It was night when it happened. In a couple of years, Cassie would learn that it was always night when terrible things occured, that the darkness concealed the people who liked to do their worst to others. She was eleven when her life changed, when her family was taken away. The night had started with her mother reading Where the Wild Things Are, despite her protests that she was too old to have to listen to a stupid kid's book. She had been tucked in, kissed goodnight, and it felt that she had barely slipped into the lucid state between alertness and drowsiness that she was torn out of her bed and thrown onto the floor. It wasn't until she had been shoved under her bed by a pair of strong hands and she saw the ends of her comforter pulled down to block out what little light there had been that she realized her parents were in her room and the had made her bed without her in it. She was confused, jolted into a panicked state of alertness that left her wondering if maybe it was all a dream.
But then there was the sound of glass shattering, and the scream her mother gave out caused her to be too worried to open her mouth and let out one of her own. All she could hear after that were loud foosteps, and she pressed her ear to the carpet, trying to hear what was going on down below. She wanted to figure out who was in her house, so she could reassure her parents that everything was going to be okay. But everything wasn't going to be okay, and she realized that when her door was ripped off the hinges, and there were gunshots. She covered her ears, eyes squeezed closed tight, and she didn't dare open them until everything was silent. She shifted just enough to peek her head out from under the comforter, and was greeted with the pale and bloody face of her father, eyes opened wide in shock and mouth hung open in a scream he never got to release.
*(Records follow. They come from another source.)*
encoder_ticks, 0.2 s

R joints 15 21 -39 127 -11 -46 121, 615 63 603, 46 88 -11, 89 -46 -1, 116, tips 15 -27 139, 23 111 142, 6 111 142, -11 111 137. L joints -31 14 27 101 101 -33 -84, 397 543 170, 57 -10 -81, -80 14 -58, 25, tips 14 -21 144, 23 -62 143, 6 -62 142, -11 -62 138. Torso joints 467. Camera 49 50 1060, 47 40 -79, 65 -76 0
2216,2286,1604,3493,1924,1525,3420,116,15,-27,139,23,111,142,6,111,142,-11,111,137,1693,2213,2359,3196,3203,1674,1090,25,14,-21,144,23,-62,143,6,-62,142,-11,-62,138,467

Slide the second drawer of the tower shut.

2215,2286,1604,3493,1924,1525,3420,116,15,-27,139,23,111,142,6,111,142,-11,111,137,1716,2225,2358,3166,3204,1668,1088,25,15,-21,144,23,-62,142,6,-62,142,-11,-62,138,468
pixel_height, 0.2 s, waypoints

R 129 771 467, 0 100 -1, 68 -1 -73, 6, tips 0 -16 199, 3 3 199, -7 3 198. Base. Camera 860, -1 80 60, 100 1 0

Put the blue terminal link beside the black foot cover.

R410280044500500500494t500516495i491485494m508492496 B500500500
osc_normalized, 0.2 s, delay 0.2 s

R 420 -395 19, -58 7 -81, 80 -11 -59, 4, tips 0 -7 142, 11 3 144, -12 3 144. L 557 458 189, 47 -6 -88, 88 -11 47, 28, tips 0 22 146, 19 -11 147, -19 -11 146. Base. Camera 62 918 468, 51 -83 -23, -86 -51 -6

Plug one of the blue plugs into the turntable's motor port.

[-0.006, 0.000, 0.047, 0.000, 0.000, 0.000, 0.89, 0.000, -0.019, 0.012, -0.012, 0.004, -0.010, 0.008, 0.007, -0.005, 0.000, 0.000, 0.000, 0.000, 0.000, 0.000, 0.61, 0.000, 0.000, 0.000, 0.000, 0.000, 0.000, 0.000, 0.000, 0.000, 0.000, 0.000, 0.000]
She couldn't breathe, couldn't think, could only hear the sound of her own heartbeat in her head. Frozen in place, the look on her father's face was burned into her memory, and the sting of it was so strong that she didn't hear her mother's screams until they were coming from downstairs. It was only then that she scurried out from under the bed, and she pushed herself up to stand. She took off running, sliding over the book that her mother had tried to read to her earlier. Somehow it had ended up on the floor, and Cassie briefly wondered why, and she glanced back at it, even as she ran as fast as she could out of her room and over to the stairs.
"Mom!" She cried out, taking the steps two or three at a time. "Mom!"
She heard her mother shouting her name, and Cassie forced her legs to move even faster. She reached the foyer of the house just as the Division agents were heading through the front door, and in a desperate attempt to cling hold of her remaining parent, she leapt forward with her hands outstretched. She only grasped hold of the end of her mother's robe before she was pulled off by someone, and she babbled off pleas mixed in with sobs. She didn't want to be left behind, not with her father's body, she'd never been alone before. Just let her go with her mother, and he'd behave. But her only response was the end of a shotgun hit to her forehead, and she slumped to the ground, left alone with the body in the house.
That was two years ago, two years filled with nightmares and terrible things that were actually worse than the loss of her parents. Nothing would ever hurt as badly as that night, but there were things that had actually been far more terrible to see and experience. She had seen the worst in people during those two years, but she had also met someone who had helped her see the best. But now even Nick was gone, off to save someone new, and Cassie was left alone to her own devices. With no new leads on how to get to her mother, and no ability to do it on her own, she was utterly stuck. She despised that, as it led to nights like the one she was currently experiencing, one where she was leaning up against the brick wall of some abandoned building in an alley, a glass bottle positioned up against her lips. The taste of vodka was something she was familiar with now, something she knew to drink slowly. Drink enough and her visions would become lucid, but drink too much and she would be able to slip into a state of blissful ignorance of the world around her.
Tonight was one of the nights where ignorance was preferred to the prostitutes and drug dealers around her, and she opened her mouth to allow more of the burning liquid inside. It stung as it went down, caused her to shiver as it always did, but the more that she drank, the less she remembered. And on nights like this, she honestly preferred to not remember anything at all.